Мой сын родился в шесть вечера 9 апреля 19.. года. Весил шесть фунтов десять унций. Когда акушерка стала прочищать ему дыхательные пути, он железной хваткой вцепился ей в халат. Мы были в центре здоровья Сент-Джона, я там заканчивал резидентуру. Эллен рожала уже девятнадцать часов, и врач наконец провел кесарево по жизненным показаниям. Моего ребенка вырезали из матери под яркими стерильными лампами – первый разрез был сделан быстро, и первый крик послышался уже через несколько секунд. Я сидел рядом и шептал Эллен на ухо, успокаивая, – она все тянулась посмотреть на сына. Руки ей пристегнули в позе распятой. Нашего сына поднесли и приложили ей к щеке, потом жену укатили в палату приходить в себя, а я погнался за акушеркой. Мне было тридцать лет, я ночь накануне провел на вызовах и в сестринской чуть не уснул, стоя над кроваткой. В то же время я испытывал прилив энергии. Я стал отцом. У меня был сын. Своего отца я потерял рано. Рос, как и сенатор Сигрэм, с одной матерью. Откуда мне было знать, как должны себя вести отцы?
Дэниел таращил на меня огромные глаза. Он был теперь сухим и теплым, открывал и закрывал ротик, шевелил руками и ногами, освобожденными из околоплодной жидкости. В этот момент он был чистой надеждой. Идеей бессмертия. Любовь, которую я ощутил, была неразрушима. Все, что было в моей жизни случайного, стало целенаправленным. Все шаги укладывались в великий план мастера. Вся история Земли, все ее войны и катастрофы, голодные годы и потопы, вели к этому, единственному мгновению, к этому, единственному ребенку, лежавшему на мягкой простынке перед склонившимся над ним отцом.
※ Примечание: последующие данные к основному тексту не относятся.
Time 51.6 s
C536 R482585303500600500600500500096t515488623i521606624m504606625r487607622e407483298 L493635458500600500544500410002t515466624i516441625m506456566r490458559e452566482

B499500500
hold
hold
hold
Со временем он научится смеяться. Станет пить сок из кружки. Научится свистеть. Все будет новым. Глядя на меня, слушая мой усталый голос, он протянул крошечную ручонку. Он узнал меня, хотя никогда не видел. И я узнал его. Он был любовью, которую я тщился выразить всей своей жизнью.
В два года Дэниел три недели температурил. Лихорадка была дьявольским врагом, жестоким и беспощадным. Огромной печью, которую лекарствам удавалось пригасить, но не уничтожить. Мы каждый день надеялись, что болезнь отступила, и каждый день столбик термометра снова забирался на невозможную высоту: 104, 105, 106. Я был тогда резидентом, молодым и неопытным врачом. Болезнь Дэнни дала мне мотивацию. Я теребил коллег и корпел над медицинскими журналами. Чем дольше сохранялся жар, тем хуже были прогнозы, которые я перебирал в голове: лейкемия, Эпштейн-Барр, менингит… Мы с Эллен мотались от специалиста к специалисту. Врачи брали кровь, заглядывали ему в уши и орущую глотку. Дэнни был слишком мал, чтобы понимать, что происходит; слишком мал, чтобы видеть: родители лишь пытаются ему помочь, а не в союзе с мучителями. Ему в задний проход вставляли термометр. Прижимали язык шпателем. Ассистенты могучими руками запихивали его в холодные механизмы рентгена, ища затемнения в легких.
Мы так и не нашли диагноза, объясняющего все симптомы. Просто однажды все кончилось. Спала температура, и все стало как обычно. Педиатр объявил это величайшей тайной своей жизни. Мы с Эллен просто радовались. И Дэнни будто бы вышел из этого испытания, не переменившись. Бегал, играл и смеялся, как всегда. Но теперь, задним числом, диагност во мне гадал, не изменила ли та необъяснимая болезнь что-то в организме моего сына. Не вызвала ли глубинные изменения в мозгу, хромосомах, химическом балансе.